За шубу ему надавали в одном месте десять рублей, да и то без охоты: время шло к теплу, притом шерсть была вонючая, волчья. В другом - только помотали головой. И, оглядев нечистые косицы его, западающие за воротник, спросили участливо:
- Ты кто: псаломщик, что ль?
- Нет, я так,- ответил сердито Тишка.
Ну, шубу-то, за сколько ни шло, он всегда сумеет продать... Перед ним сквозь поредевший народ открылась просторная площадка. Около разрисованного полотнища деятельно расхаживал фотограф. Все-таки у Тишки еще не выходило из головы щелкнувшее и мгновенно вымахнувшее над пирогами пламя. Может быть, оставалось тут только поднатужиться чуть-чуть и преодолеть какую-то последнюю слепоту?.. Мужицкой, настойчивой и жадной памятью Тишка сумел за три недели запомнить почти все названия частей мотора - шатуны, клапаны, кривоколенный вал и прочее. Но взаимное сочетание их ускользало от него, согласованная работа, целесообразная пляска частей не проглядывалась до конца, от этого только болел мозг. И сидел обалделый, а клапаны плясали в бессмыслице...

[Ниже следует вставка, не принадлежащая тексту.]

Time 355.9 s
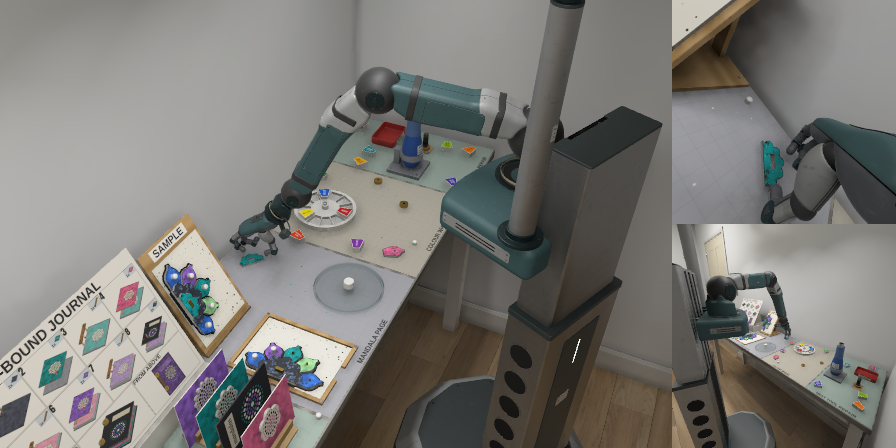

Размалеванное полотнище ударило ему в глаза. Тишка, забыв обо всем, восхищенно остановился. Перед ним неземное голубое озеро отражало небывалые горы и деревья. В озеро сбегали ступени божественного белого дворца. В небе парили самолеты и дирижабли. На озере плавали лебеди, крейсера, парусные яхты. К дворцу мчался яркий автомобиль. И перед декорацией отдельно стоял на земле небольшой фанерный автомобиль. В Тишке вдруг забезумствовало желание. Он еще никогда не испытывал этого,- чтоб себя, Тишку, увидеть живого на карточке... Фотограф, угадав его помыслы, принялся пуще обольщать, развертывая, потряхивая перед ним нарядную черкеску.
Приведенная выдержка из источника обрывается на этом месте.